Using Scenarios to automatically retrain models

Tags
Registered Posts: 1 ✭✭✭

Hi,

I'm new to Dataiku and the community and I'm using Dataiku online. Documentation indicates that scenarios can be used to "Automate the retraining of “saved models” on a regular basis, and only activate the new version if the performance is improved". This is exactly what I need to set up but I can't seem to find examples showing the specific steps I would setup in scenarios to accomplish this. Attaching my current flow (I got an error pasting a screenshot ).

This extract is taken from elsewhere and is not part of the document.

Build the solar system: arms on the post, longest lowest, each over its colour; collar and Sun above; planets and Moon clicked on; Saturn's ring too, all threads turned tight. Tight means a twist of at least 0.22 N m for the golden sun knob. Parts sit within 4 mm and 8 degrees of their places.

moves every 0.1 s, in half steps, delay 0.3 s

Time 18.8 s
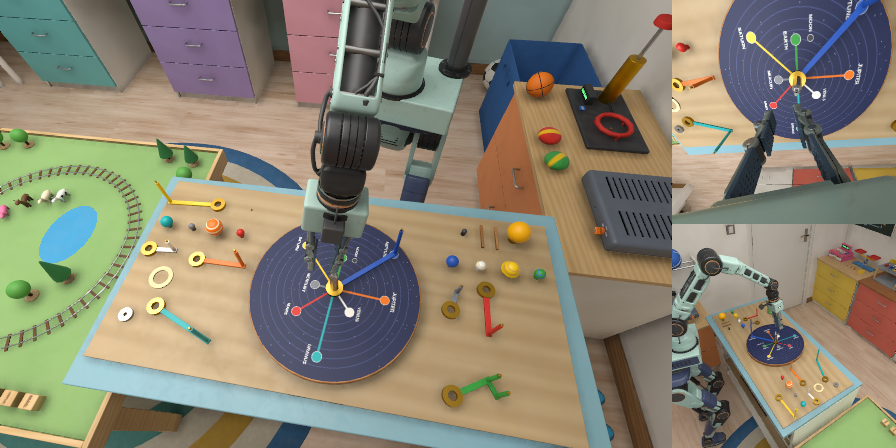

Any references to documentation / working examples would be great.

Thank you


Operating system used: windows


Operating system used: windows

Welcome!

It looks like you're new here. Sign in or register to get started.

Answers

  • Dataiker, Dataiku DSS Core Designer, Dataiku DSS ML Practitioner, Dataiku DSS Adv Designer, Registered Posts: 1,270 Dataiker
    edited July 2024

    Hi @StephenEaster
    ,

    Thanks for posting here. Sharing the solution we implemented on your end with the Community.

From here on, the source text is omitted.